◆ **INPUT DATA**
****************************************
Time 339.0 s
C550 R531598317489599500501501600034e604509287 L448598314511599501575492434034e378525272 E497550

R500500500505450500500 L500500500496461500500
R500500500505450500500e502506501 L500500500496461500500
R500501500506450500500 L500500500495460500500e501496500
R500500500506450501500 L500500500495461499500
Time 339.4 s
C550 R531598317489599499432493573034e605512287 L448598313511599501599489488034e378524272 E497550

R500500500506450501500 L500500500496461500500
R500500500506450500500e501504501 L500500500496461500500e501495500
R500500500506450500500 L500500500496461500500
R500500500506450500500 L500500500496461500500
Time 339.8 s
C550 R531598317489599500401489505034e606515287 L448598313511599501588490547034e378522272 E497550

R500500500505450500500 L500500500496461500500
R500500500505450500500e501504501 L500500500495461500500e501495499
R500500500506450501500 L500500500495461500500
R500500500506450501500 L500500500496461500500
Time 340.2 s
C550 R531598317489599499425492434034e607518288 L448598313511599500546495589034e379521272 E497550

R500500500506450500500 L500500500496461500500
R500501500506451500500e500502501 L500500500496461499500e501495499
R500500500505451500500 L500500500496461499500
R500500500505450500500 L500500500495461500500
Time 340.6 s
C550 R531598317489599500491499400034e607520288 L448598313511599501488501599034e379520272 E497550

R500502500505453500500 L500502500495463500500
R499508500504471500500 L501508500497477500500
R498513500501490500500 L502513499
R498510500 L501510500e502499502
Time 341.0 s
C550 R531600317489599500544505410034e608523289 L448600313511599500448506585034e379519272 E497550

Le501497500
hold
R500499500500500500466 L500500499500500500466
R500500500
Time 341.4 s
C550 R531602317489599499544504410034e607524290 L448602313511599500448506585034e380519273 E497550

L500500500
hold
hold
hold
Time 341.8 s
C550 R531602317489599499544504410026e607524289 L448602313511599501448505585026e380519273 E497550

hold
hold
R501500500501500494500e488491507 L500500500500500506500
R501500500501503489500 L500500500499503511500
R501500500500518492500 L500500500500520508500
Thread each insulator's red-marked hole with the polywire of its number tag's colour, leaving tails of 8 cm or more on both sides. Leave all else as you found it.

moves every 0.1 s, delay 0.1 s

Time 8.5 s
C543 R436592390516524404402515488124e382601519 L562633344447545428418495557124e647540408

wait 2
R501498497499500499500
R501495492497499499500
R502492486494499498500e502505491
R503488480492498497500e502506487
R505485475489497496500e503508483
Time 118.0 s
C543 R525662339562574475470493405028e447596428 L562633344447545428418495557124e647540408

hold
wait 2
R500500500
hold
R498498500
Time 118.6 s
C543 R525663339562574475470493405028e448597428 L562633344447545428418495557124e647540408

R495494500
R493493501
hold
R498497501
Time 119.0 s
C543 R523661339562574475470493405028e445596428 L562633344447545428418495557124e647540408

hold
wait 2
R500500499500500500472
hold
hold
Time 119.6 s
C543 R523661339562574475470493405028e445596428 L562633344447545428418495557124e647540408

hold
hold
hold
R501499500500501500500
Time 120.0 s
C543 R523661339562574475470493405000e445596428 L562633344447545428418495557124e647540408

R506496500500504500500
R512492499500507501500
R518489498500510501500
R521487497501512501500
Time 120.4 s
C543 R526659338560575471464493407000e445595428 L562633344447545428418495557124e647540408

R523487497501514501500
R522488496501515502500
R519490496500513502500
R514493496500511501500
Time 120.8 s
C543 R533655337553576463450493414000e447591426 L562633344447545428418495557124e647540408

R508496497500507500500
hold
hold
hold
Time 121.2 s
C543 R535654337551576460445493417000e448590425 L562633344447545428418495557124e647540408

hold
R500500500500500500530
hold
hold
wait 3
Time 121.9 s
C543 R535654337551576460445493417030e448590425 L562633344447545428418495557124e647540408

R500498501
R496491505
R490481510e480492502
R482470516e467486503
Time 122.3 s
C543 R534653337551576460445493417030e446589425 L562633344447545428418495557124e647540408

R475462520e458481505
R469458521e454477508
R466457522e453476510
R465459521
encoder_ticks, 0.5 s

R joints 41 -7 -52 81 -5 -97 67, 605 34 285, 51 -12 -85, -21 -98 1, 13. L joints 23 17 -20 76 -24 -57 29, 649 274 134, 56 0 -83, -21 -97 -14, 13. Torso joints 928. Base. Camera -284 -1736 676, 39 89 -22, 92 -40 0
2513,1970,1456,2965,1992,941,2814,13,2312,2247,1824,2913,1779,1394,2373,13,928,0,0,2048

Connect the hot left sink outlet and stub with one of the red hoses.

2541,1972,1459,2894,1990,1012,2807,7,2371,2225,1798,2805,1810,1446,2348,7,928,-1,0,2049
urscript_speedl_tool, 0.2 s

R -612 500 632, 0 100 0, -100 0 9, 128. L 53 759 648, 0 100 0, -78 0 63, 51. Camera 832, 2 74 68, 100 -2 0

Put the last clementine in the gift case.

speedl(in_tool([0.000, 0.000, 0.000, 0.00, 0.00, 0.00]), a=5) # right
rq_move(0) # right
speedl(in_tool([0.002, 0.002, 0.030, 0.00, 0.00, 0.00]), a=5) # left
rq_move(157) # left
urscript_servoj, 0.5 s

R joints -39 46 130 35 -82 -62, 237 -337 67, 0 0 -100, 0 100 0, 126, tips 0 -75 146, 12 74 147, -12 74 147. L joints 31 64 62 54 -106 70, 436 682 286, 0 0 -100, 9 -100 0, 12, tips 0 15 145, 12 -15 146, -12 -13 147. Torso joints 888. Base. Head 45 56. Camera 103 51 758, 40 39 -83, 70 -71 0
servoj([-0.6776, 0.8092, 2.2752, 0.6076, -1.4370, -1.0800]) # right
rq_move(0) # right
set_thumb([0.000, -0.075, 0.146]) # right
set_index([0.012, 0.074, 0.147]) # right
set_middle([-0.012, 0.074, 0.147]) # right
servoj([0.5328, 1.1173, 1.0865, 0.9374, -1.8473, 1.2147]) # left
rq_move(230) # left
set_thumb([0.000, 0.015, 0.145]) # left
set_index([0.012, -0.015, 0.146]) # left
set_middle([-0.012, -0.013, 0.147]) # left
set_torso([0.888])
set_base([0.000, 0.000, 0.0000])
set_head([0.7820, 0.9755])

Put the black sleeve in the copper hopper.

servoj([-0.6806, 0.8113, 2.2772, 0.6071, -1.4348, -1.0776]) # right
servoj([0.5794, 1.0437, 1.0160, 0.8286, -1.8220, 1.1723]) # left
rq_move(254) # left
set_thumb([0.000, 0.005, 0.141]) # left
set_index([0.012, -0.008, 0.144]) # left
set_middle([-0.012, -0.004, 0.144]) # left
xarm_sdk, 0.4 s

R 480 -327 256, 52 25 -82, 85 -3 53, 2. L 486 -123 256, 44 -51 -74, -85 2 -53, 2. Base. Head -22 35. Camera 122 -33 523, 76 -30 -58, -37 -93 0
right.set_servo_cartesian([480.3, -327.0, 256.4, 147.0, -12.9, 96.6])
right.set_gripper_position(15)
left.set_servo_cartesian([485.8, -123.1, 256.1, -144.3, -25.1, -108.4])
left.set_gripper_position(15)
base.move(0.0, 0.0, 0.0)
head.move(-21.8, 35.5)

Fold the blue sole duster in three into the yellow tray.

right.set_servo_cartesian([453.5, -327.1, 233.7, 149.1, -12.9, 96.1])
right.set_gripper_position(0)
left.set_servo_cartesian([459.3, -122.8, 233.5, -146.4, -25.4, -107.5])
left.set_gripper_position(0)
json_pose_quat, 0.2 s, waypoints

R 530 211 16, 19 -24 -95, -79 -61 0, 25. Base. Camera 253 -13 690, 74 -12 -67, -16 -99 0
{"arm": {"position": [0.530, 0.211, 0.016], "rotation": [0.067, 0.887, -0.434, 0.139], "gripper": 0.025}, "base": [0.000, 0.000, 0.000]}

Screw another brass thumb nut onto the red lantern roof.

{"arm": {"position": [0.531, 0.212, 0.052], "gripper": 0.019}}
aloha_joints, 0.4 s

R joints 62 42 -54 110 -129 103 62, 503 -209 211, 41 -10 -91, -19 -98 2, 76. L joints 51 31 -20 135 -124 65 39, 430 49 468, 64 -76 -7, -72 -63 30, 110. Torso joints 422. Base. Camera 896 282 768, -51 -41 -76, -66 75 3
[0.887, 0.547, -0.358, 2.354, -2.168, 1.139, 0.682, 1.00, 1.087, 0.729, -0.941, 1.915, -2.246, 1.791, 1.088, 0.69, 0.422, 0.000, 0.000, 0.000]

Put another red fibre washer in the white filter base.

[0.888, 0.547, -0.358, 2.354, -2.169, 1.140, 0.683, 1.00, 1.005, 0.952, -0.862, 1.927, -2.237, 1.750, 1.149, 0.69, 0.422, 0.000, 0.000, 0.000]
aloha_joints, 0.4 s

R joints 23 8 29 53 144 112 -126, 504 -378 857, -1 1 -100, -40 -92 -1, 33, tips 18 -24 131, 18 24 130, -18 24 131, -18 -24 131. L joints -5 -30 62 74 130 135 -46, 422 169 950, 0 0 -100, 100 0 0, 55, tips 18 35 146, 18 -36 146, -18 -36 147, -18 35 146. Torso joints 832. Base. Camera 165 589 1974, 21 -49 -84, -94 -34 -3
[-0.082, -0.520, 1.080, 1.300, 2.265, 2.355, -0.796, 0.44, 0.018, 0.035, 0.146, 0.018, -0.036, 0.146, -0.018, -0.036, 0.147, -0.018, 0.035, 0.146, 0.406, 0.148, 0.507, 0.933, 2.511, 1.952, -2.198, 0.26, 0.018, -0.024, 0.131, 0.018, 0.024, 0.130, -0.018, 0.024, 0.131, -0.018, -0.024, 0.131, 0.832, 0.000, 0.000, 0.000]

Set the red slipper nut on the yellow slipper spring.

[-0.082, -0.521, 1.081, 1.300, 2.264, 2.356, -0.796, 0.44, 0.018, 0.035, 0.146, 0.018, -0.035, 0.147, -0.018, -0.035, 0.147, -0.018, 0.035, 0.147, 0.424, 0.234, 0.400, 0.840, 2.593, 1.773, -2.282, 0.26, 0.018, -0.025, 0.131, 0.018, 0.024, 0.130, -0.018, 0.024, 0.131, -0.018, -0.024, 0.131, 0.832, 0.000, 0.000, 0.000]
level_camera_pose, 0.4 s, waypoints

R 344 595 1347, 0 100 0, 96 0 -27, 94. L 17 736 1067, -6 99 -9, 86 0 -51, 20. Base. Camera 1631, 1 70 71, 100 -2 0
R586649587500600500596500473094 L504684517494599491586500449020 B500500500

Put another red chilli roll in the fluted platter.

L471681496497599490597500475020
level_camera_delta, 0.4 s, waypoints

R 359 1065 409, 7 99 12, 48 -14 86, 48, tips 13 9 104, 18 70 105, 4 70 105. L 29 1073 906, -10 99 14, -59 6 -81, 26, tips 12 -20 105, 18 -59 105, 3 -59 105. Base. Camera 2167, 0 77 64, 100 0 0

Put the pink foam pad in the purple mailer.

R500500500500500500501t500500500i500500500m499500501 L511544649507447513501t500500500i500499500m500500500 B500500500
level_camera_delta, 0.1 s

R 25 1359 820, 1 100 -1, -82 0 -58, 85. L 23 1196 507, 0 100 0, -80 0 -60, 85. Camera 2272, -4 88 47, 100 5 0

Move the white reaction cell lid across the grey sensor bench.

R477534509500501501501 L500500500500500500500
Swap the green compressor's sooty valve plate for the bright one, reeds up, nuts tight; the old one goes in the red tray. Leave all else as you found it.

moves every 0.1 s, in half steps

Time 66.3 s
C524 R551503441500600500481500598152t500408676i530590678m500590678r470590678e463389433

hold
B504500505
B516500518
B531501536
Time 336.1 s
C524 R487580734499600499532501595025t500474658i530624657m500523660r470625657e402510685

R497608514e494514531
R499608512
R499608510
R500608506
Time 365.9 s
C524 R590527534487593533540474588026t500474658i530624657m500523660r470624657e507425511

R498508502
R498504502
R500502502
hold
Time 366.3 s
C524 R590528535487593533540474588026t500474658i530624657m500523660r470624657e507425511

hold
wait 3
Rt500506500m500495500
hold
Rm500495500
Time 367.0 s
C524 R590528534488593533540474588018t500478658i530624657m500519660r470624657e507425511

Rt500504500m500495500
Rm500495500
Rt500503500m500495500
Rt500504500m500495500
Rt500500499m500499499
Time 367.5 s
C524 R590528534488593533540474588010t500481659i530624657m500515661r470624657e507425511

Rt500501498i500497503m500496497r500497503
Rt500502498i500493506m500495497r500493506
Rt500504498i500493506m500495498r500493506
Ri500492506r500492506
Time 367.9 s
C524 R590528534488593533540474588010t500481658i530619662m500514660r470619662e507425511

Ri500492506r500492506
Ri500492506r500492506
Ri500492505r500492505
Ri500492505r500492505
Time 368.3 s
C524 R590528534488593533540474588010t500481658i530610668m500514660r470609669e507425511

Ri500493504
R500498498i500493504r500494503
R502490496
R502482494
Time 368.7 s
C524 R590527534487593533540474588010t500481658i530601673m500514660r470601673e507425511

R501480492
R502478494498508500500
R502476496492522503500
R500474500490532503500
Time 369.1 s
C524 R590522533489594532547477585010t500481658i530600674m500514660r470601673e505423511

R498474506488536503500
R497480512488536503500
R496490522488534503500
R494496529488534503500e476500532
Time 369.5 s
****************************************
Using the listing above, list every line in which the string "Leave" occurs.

Thread each insulator's red-marked hole with the polywire of its number tag's colour, leaving tails of 8 cm or more on both sides. Leave all else as you found it.
Swap the green compressor's sooty valve plate for the bright one, reeds up, nuts tight; the old one goes in the red tray. Leave all else as you found it.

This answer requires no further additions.